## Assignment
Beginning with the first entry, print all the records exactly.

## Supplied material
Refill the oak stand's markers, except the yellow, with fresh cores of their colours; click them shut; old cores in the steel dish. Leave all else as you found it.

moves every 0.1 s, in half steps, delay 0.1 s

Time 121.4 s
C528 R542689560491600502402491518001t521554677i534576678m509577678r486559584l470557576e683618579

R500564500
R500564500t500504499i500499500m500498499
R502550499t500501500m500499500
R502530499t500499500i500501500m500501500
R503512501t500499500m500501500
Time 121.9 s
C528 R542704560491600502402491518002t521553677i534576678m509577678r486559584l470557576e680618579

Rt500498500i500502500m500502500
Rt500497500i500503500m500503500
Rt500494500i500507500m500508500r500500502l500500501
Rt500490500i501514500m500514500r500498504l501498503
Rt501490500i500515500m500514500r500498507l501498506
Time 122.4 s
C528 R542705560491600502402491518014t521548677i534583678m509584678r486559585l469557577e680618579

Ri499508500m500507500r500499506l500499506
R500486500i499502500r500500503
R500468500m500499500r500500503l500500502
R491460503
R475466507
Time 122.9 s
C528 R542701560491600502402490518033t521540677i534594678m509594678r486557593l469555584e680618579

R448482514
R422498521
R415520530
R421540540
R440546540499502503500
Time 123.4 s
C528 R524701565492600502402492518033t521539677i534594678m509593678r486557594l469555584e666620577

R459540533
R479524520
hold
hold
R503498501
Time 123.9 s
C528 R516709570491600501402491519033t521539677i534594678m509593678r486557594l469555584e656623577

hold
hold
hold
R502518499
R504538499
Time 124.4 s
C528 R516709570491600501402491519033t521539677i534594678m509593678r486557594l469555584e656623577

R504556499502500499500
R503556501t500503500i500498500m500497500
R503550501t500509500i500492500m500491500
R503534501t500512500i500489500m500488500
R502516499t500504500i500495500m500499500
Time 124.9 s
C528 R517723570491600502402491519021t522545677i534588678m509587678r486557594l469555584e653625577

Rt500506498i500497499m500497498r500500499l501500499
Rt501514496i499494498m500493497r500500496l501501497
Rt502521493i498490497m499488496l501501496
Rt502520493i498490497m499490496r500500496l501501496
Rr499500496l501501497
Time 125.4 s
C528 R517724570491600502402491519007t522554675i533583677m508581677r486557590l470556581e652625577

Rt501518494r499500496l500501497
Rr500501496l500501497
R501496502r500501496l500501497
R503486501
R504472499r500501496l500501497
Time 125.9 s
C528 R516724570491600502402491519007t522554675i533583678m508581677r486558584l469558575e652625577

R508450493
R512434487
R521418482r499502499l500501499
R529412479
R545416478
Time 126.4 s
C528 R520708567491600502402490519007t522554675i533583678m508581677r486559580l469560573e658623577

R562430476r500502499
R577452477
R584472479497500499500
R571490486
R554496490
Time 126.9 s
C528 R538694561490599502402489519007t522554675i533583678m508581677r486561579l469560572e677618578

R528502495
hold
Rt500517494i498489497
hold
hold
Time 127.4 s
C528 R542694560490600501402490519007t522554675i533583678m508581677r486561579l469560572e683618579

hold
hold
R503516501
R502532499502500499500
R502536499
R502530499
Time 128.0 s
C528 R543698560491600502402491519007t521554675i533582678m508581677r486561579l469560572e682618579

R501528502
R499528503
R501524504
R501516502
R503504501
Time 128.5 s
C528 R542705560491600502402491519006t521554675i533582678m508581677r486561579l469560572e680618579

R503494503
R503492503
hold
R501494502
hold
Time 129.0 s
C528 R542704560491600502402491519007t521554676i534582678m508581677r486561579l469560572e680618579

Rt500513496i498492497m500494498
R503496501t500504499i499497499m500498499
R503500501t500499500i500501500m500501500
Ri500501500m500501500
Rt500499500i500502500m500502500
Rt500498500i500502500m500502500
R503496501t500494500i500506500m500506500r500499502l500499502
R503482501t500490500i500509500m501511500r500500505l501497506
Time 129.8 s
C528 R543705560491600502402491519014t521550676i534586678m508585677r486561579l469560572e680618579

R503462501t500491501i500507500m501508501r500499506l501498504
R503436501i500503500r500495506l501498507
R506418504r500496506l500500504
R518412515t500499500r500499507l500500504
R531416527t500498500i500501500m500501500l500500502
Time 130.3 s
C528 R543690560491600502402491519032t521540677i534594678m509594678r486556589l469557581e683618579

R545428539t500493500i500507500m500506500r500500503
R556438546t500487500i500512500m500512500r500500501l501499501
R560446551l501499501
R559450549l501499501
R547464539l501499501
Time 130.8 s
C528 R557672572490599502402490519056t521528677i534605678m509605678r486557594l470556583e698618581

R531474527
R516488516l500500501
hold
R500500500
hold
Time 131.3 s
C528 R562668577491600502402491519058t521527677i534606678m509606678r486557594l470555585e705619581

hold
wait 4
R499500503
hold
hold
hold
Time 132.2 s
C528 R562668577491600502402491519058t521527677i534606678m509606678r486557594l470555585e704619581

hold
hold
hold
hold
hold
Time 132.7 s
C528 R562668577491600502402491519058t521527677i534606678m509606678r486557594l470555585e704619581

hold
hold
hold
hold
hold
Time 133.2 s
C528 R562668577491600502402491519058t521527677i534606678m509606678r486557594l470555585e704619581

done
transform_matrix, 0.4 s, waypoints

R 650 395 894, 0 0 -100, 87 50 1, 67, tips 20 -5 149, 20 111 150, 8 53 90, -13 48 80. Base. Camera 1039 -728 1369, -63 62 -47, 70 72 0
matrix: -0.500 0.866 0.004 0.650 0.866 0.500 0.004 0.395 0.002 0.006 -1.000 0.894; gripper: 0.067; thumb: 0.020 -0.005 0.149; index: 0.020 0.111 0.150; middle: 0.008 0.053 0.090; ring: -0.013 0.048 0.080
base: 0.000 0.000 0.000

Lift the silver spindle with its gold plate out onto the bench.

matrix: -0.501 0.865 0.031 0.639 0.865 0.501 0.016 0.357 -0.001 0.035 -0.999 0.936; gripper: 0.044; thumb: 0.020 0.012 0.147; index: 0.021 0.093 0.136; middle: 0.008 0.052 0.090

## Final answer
Refill the oak stand's markers, except the yellow, with fresh cores of their colours; click them shut; old cores in the steel dish. Leave all else as you found it.

moves every 0.1 s, in half steps, delay 0.1 s

Time 121.4 s
C528 R542689560491600502402491518001t521554677i534576678m509577678r486559584l470557576e683618579

R500564500
R500564500t500504499i500499500m500498499
R502550499t500501500m500499500
R502530499t500499500i500501500m500501500
R503512501t500499500m500501500
Time 121.9 s
C528 R542704560491600502402491518002t521553677i534576678m509577678r486559584l470557576e680618579

Rt500498500i500502500m500502500
Rt500497500i500503500m500503500
Rt500494500i500507500m500508500r500500502l500500501
Rt500490500i501514500m500514500r500498504l501498503
Rt501490500i500515500m500514500r500498507l501498506
Time 122.4 s
C528 R542705560491600502402491518014t521548677i534583678m509584678r486559585l469557577e680618579

Ri499508500m500507500r500499506l500499506
R500486500i499502500r500500503
R500468500m500499500r500500503l500500502
R491460503
R475466507
Time 122.9 s
C528 R542701560491600502402490518033t521540677i534594678m509594678r486557593l469555584e680618579

R448482514
R422498521
R415520530
R421540540
R440546540499502503500
Time 123.4 s
C528 R524701565492600502402492518033t521539677i534594678m509593678r486557594l469555584e666620577

R459540533
R479524520
hold
hold
R503498501
Time 123.9 s
C528 R516709570491600501402491519033t521539677i534594678m509593678r486557594l469555584e656623577

hold
hold
hold
R502518499
R504538499
Time 124.4 s
C528 R516709570491600501402491519033t521539677i534594678m509593678r486557594l469555584e656623577

R504556499502500499500
R503556501t500503500i500498500m500497500
R503550501t500509500i500492500m500491500
R503534501t500512500i500489500m500488500
R502516499t500504500i500495500m500499500
Time 124.9 s
C528 R517723570491600502402491519021t522545677i534588678m509587678r486557594l469555584e653625577

Rt500506498i500497499m500497498r500500499l501500499
Rt501514496i499494498m500493497r500500496l501501497
Rt502521493i498490497m499488496l501501496
Rt502520493i498490497m499490496r500500496l501501496
Rr499500496l501501497
Time 125.4 s
C528 R517724570491600502402491519007t522554675i533583677m508581677r486557590l470556581e652625577

Rt501518494r499500496l500501497
Rr500501496l500501497
R501496502r500501496l500501497
R503486501
R504472499r500501496l500501497
Time 125.9 s
C528 R516724570491600502402491519007t522554675i533583678m508581677r486558584l469558575e652625577

R508450493
R512434487
R521418482r499502499l500501499
R529412479
R545416478
Time 126.4 s
C528 R520708567491600502402490519007t522554675i533583678m508581677r486559580l469560573e658623577

R562430476r500502499
R577452477
R584472479497500499500
R571490486
R554496490
Time 126.9 s
C528 R538694561490599502402489519007t522554675i533583678m508581677r486561579l469560572e677618578

R528502495
hold
Rt500517494i498489497
hold
hold
Time 127.4 s
C528 R542694560490600501402490519007t522554675i533583678m508581677r486561579l469560572e683618579

hold
hold
R503516501
R502532499502500499500
R502536499
R502530499
Time 128.0 s
C528 R543698560491600502402491519007t521554675i533582678m508581677r486561579l469560572e682618579

R501528502
R499528503
R501524504
R501516502
R503504501
Time 128.5 s
C528 R542705560491600502402491519006t521554675i533582678m508581677r486561579l469560572e680618579

R503494503
R503492503
hold
R501494502
hold
Time 129.0 s
C528 R542704560491600502402491519007t521554676i534582678m508581677r486561579l469560572e680618579

Rt500513496i498492497m500494498
R503496501t500504499i499497499m500498499
R503500501t500499500i500501500m500501500
Ri500501500m500501500
Rt500499500i500502500m500502500
Rt500498500i500502500m500502500
R503496501t500494500i500506500m500506500r500499502l500499502
R503482501t500490500i500509500m501511500r500500505l501497506
Time 129.8 s
C528 R543705560491600502402491519014t521550676i534586678m508585677r486561579l469560572e680618579

R503462501t500491501i500507500m501508501r500499506l501498504
R503436501i500503500r500495506l501498507
R506418504r500496506l500500504
R518412515t500499500r500499507l500500504
R531416527t500498500i500501500m500501500l500500502
Time 130.3 s
C528 R543690560491600502402491519032t521540677i534594678m509594678r486556589l469557581e683618579

R545428539t500493500i500507500m500506500r500500503
R556438546t500487500i500512500m500512500r500500501l501499501
R560446551l501499501
R559450549l501499501
R547464539l501499501
Time 130.8 s
C528 R557672572490599502402490519056t521528677i534605678m509605678r486557594l470556583e698618581

R531474527
R516488516l500500501
hold
R500500500
hold
Time 131.3 s
C528 R562668577491600502402491519058t521527677i534606678m509606678r486557594l470555585e705619581

hold
wait 4
R499500503
hold
hold
hold
Time 132.2 s
C528 R562668577491600502402491519058t521527677i534606678m509606678r486557594l470555585e704619581

hold
hold
hold
hold
hold
Time 132.7 s
C528 R562668577491600502402491519058t521527677i534606678m509606678r486557594l470555585e704619581

hold
hold
hold
hold
hold
Time 133.2 s
C528 R562668577491600502402491519058t521527677i534606678m509606678r486557594l470555585e704619581

done
transform_matrix, 0.4 s, waypoints

R 650 395 894, 0 0 -100, 87 50 1, 67, tips 20 -5 149, 20 111 150, 8 53 90, -13 48 80. Base. Camera 1039 -728 1369, -63 62 -47, 70 72 0
matrix: -0.500 0.866 0.004 0.650 0.866 0.500 0.004 0.395 0.002 0.006 -1.000 0.894; gripper: 0.067; thumb: 0.020 -0.005 0.149; index: 0.020 0.111 0.150; middle: 0.008 0.053 0.090; ring: -0.013 0.048 0.080
base: 0.000 0.000 0.000

Lift the silver spindle with its gold plate out onto the bench.

matrix: -0.501 0.865 0.031 0.639 0.865 0.501 0.016 0.357 -0.001 0.035 -0.999 0.936; gripper: 0.044; thumb: 0.020 0.012 0.147; index: 0.021 0.093 0.136; middle: 0.008 0.052 0.090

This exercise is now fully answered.